Desde Kazajstán

Noche en Astaná, 28 de septiembre de 2013
Amaneces en Madrid y esa misma noche estás en un lugar inhóspito, extraño, inexistente por completo en tu vida y en tu pensamiento hasta unos días antes. Y resulta que existe. A casi 6.000 kilómetros de distancia y cuatro horas de diferencia horaria. Allí, aquí ahora, está Kazajstán.

A las once de la noche aterrizó el avión, desde Frankfurt, en el aeropuerto de Astaná. Desde el cielo, ya con noche cerrada, apenas se veían luces en lo que parecía ser un desierto enorme, interminable.

La temperatura está cercana a los cero grados en el aeropuerto. Los taxistas te asaltan para llevarte al hotel, y de paso intentan sacar un pingüe beneficio: piden 10.000 de su moneda local (50 euros al cambio), lo que nos parece bastante caro. En información nos advierten que no debemos pagar más de 3.000. Y así se lo decimos.

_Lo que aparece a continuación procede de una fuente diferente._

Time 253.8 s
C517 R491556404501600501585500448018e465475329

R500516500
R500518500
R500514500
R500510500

El trayecto hasta el hotel, por avenidas amplísimas y solitarias, parece una carrera ilegal. "Slowly", le pedimos al taxista, quien nos indica que debe seguir a su compañero de delante, que va al mismo hotel. Y pisa el acelerador hasta los 150 kilómetros por hora. Un camión decide no parar en un semáforo en rojo y no duda en adelantas a los coches ya parados invadiendo el carril de la izquierda para seguir su camino sin impedimentos.

Por fin llegamos al hotel, en el meollo de una ciudad que parece un simulacro cutre de Las Vegas: muchas edificios horteras, repleto de juegos de luces, todo posmodernista, y arquitectura para mayor gloria de su autor y pasmo de los viandantes. Eso sí, hay que cambiar el calor agobiante por el frío penetrante.

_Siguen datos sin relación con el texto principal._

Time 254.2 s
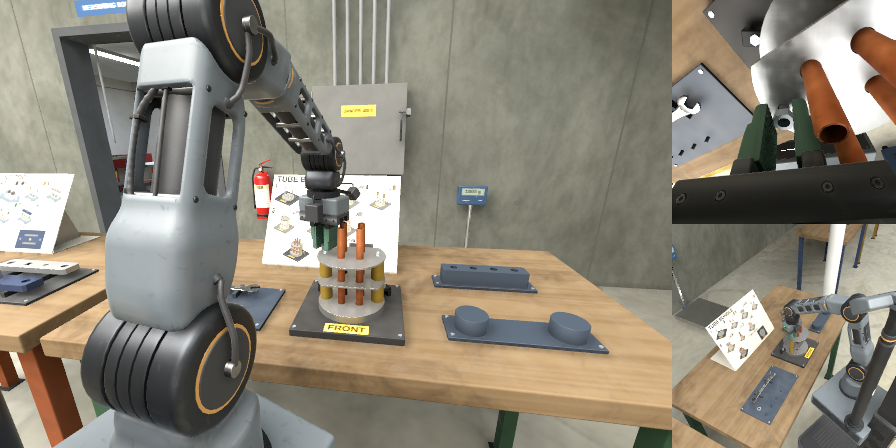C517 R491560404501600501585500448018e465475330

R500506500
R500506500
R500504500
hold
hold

La ciudad llama la atención, así a primera vista en la primera noche, por su aparente modernidad acristalada y por su soledad. Es sábado por la noche, pero esta zona parece muerta, o abatida.

Dicen que en Kazajstán hay dinero, mucho dinero, que es lo que necesita España, y por eso estos días hay una pequeña invasión de empresarios españoles en busca de negocio. En un mapa miro hacia la izquierda para buscar nuestro país, y observo la situación privilegiada que tenemos en todos los sentidos, el nivel que hemos alcanzado entre todos, y el afán absurdo y permanente que sufrimos por autodestruirnos con miserias que, a seis mil kilómetros, solo pueden parecer ridículas.